Le chef de l’Auberge de la Veveyse et son épouse Laurence Dufour misent à Saint-Légier sur une cuisine saine pour le corps et l’esprit, et bonne pour la planète.
Enfant, David Tarnowski arpente l’arrière-pays lyonnais, où sa tante élève poules, vaches et cochons tout en cultivant du blé et d’autres fruits et légumes. A l’adolescence, il s’initie à la pêche en Haute-Savoie et dans l’Isère, où il chasse la truite en remontant la rivière, fouillant sous les souches et les roches pour «mériter» sa prise, avant d’en vider les entrailles pour nourrir la faune. Dans la foulée, il se met à la cueillette et toutes ces passions nourries par la proximité avec une nature au milieu de laquelle il a toujours trouvé une forme d’équilibre, il les combine par la suite dans le cadre de son métier de cuisinier.

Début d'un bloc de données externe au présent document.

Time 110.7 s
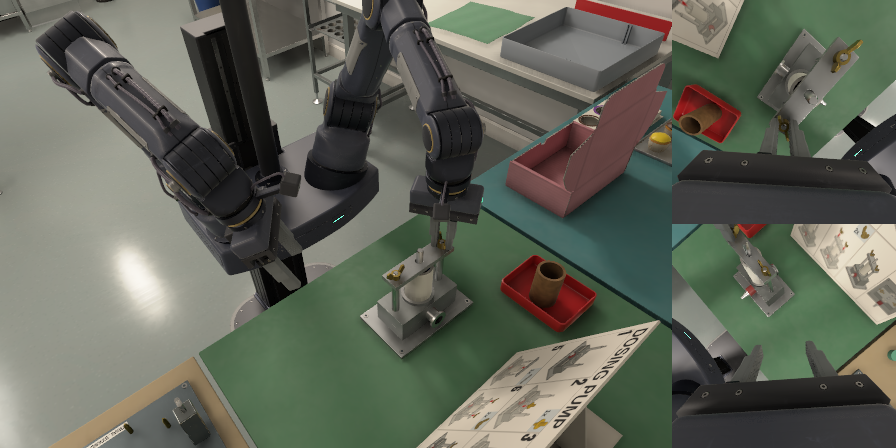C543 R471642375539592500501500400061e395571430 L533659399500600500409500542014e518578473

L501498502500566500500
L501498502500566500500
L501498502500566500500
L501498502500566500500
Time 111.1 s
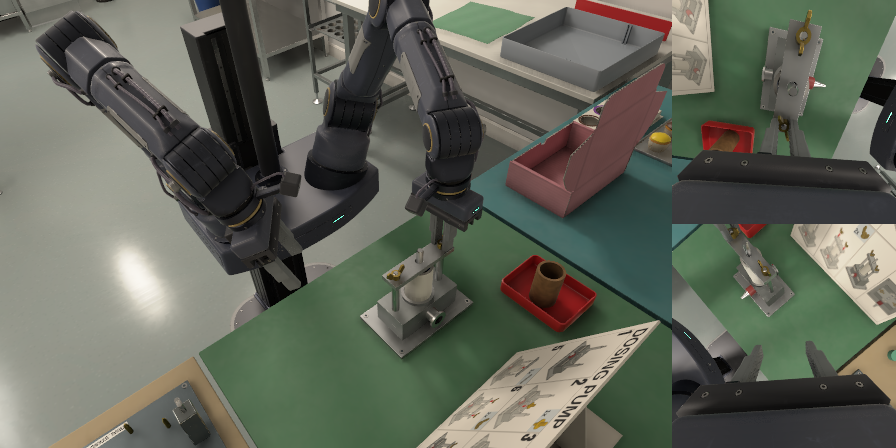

A la tête de l’Auberge de la Veveyse avec sa femme Laurence Dufour depuis 2018, le chef amorce aujourd’hui un virage vers une cuisine plus locavore que jamais. Si cette dernière ne prône pas un usage exclusif des produits locaux, elle répond à des critères durables à la mesure des défis auxquels est confrontée la planète – «because there is no planet B», lit-on d’ailleurs sur la casquette qui a remplacé sa toque, et qui est assortie à sa veste de cuisine bleue.

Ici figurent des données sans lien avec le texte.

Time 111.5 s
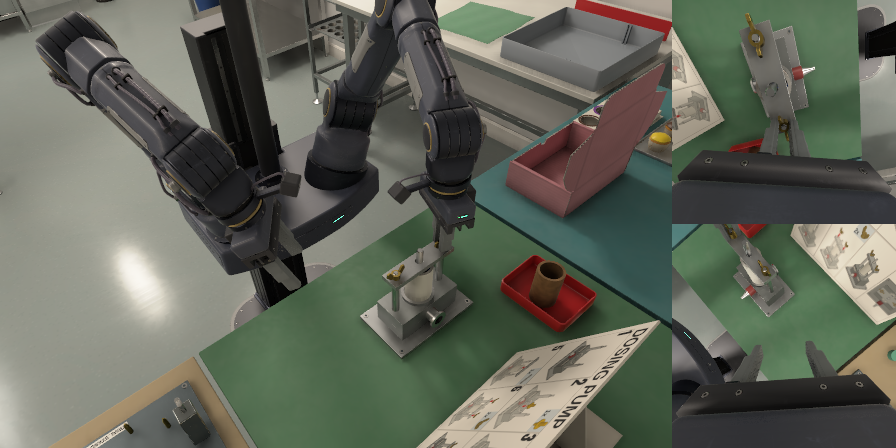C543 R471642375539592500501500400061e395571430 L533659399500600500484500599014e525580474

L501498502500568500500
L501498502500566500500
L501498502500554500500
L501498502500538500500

Comme à l’époque du Montagne, à Chardonne, David Tarnowski est attentif à chaque détail. Dans la salle «grise», qui est l’espace gastronomique jouxtant la brasserie, les tables et chaises de noyer sont confectionnées par des artisans locaux. Ecoresponsable, sa vaisselle en céramique est elle en accord avec les disques de sapin faisant office de dessous d’assiette, tandis que dans une cagette on aperçoit les nouvelles planchettes sur lesquelles seront déposées les mignardises. Quant au décor, il est à l’unisson: les poutres blanchies arborent des champignons stabilisés, conférant au lieu un charme organique renforcé par les toiles de l’artiste peintre Ludovic Perrenoud, variations de paysages alpins sous forme de clins d’œil aux randonnées sur les glaciers suisses dans lesquelles David Tarnowski embarque chaque année sa famille. Ce rituel? Une manière de se confronter à la fois au changement climatique et au souvenir de ses visites successives à la Mer de Glace. «En 1990, on la voyait de près; en 2018, elle était grise et moche, sans compter qu’il fallait descendre plus de 600 marches pour y accéder. Un choc.»

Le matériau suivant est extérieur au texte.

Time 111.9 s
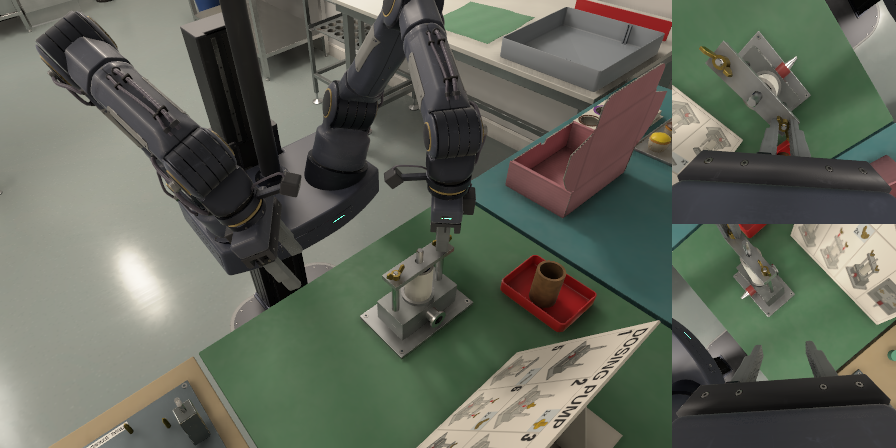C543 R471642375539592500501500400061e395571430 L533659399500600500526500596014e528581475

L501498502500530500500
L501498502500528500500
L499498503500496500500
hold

Quid de la cuisine? Elle est au cœur de la démarche de David Tarnowski, même si ce dernier se remet encore d’un Covid particulièrement retors. Vite essoufflé, il doit se ménager et déléguer une partie des tâches à son équipe. A l’heure de la mise en place, un samedi juste avant le service de midi, on le sent d’ailleurs soucieux de ne pas abuser de ses forces, mais la maladie n’explique pas tout. Ses priorités ont changé en même temps que ses réflexes de cuisinier; il essaie de profiter de sa famille.
Au niveau de la carte, il cite le tartare de bœuf que les clients peuvent choisir en version 100 % carnée, ou dans une recette mêlant viande et lentilles Beluga. Objectif: réduire les protéines animales – «pour le bien du corps, de l’esprit et de la planète» – tout en misant sur les légumes, qu’il a toujours adorés, et les réductions de jus de légumes et de fruits pour concentrer les arômes. Côté sorbets et glaces, il cueille lui-même ses fruits et prépare sa propre pulpe. «Le goût est différent de celui des produits standardisés, et nous autres, cuisiniers, pouvons éveiller les jeunes à des saveurs plus authentiques, comme je les ai découvertes grâce à ma tante agricultrice.»